What exactly is Big Data? It covers structured and unstructured data and means different things to different people. It has been eloquently defined in seven different ways by Timo Elliot of SAP. It apparently was first coined back in 1998 by John R. Masey, Chief Scientist at SGI according to a quick gallop through Big Data History by Forbes contributor Gill Press. At that time the Internet was still in its infancy and not the ubiquitous non-structured data generation tool that it has become today. Then there were only 147 million or 3.6% of the world’s population who enjoyed access to the Internet. Compare that to the estimated 2.9 billion or 40.7% today as reported by Internet World Stats. Network power has improved, hardware and software is getting cheaper, storage costs have tumbled. Big data is heralding an age not just of explosive data growth, but also in the way in which large amounts of data including information about customer buying patterns, behaviours, etc. can be used to spot trends and make big-picture decisions.
Those working and consuming data in the travel industry have two realities to contend with:
There is an overwhelming volume of data making it difficult to recognise which information is significant and which is pure noise. This means a lot of data needs to be sifted and monitored. In the travel industry, keeping an eye on social media reviews, is especially important for reputational reasons.
There is a Big Data bandwagon that has been picking up momentum over the last couple of years, fuelled by big consultants, renowned academics, conference organisers, journalists, software and hardware giants, data specialists and even venture capitalists.
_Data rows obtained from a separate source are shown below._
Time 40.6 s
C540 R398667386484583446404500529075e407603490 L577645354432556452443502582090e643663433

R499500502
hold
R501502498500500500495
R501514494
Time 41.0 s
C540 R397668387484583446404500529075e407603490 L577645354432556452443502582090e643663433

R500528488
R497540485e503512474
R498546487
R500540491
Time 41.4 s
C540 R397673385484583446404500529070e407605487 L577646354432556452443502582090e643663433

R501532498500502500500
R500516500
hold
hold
Rarely has a bandwagon attracted so much attention or so many passengers, and stirred up so much desire mixed with confusion and fear.
Much is being written about Big Data, to the point that most CEOs are taking note but find it difficult to perceive where hype ends and reality starts. Giants like Google and Amazon, whose very existence and business models revolve around the Internet have demonstrated the competitive leadership that the effective exploitation of data can bring. Technology titans like IBM, HP, INTEL, SAS and many more are investing huge amounts in their Big Data offerings. At the same time, winning and keeping the customer through improved personalised offerings is the competitive challenge that needs to be successfully addressed to survive.
Nevertheless business leaders are understandably weary due to a number of factors such as:
Getting fingers burnt on earlier expensive data projects that didn’t yield expected results.
Recognition that the company is not making sufficient use of the data it already has.
Difficulty in identifying the right data and determining how to use it make the right business decisions.
Recognition that embracing big data and the integration this demands will impact processes not just in one area but across the enterprise.
Concern that the company is not ready to bite off more data than it can chew – in terms of cost, resources that need to be deployed, impact on structures, etc.
So for a host of reasons, it can be tough for business leaders to take the plunge into the big data lake.
The basic premises of Big Data appear to be the more data the better and the volume, variety, and velocity empowers the customer experience with predictions and possibilities. The truth is that the solution to customer satisfaction—and the identification of strategic opportunities—often lies in the realm of Little Data, not Big Data.
For example what information is needed from a customer to offer a customised experience?
For a travel product shopping search the context of the search or indeed searches can tell a lot about the motives behind the trip. Family trip, leisure weekend, mid-week business meetings, adventurers, romantics, etc. Deciphering the information embedded in the XML based search gives lots of clues about the nature of the trip. Listening to these buying signals and responding with more targeted choices, rather than all options available, will help to narrow the search and secure the booking.
For returning customers, using their own customer management systems (CRM) to record preferences, airlines can determine a passenger’s seat preference (aisle or window), car rental companies can determine what type of car they like to drive, a hotel can work out a guest’s preferred room type or location.
The key is to use the data available to create a more targeted or personalised customer experience. Much of this data can be tapped into today with existing systems. These finer touches do not depend on a Big Data environment, but tapping into existing data and applications, and making use of that data to zero in on a customer’s stated needs or preferences to improve the shopping experience. The result can be repeat business that can ultimately lead to customer loyalty.
Whether you’re an advocate of Big Data or a sceptic you are never alone as there are plenty of articles justifying both positions, often in the same publication. If you read Harvard Business Review you may not need Big Data at all and if you go with the advice from the Ivey Business Journal it represents your new competitive advantage. But in whichever direction you head – don’t forget Forbes story of David and Goliath and the power of making sense of ‘Little Relevant Data’ first.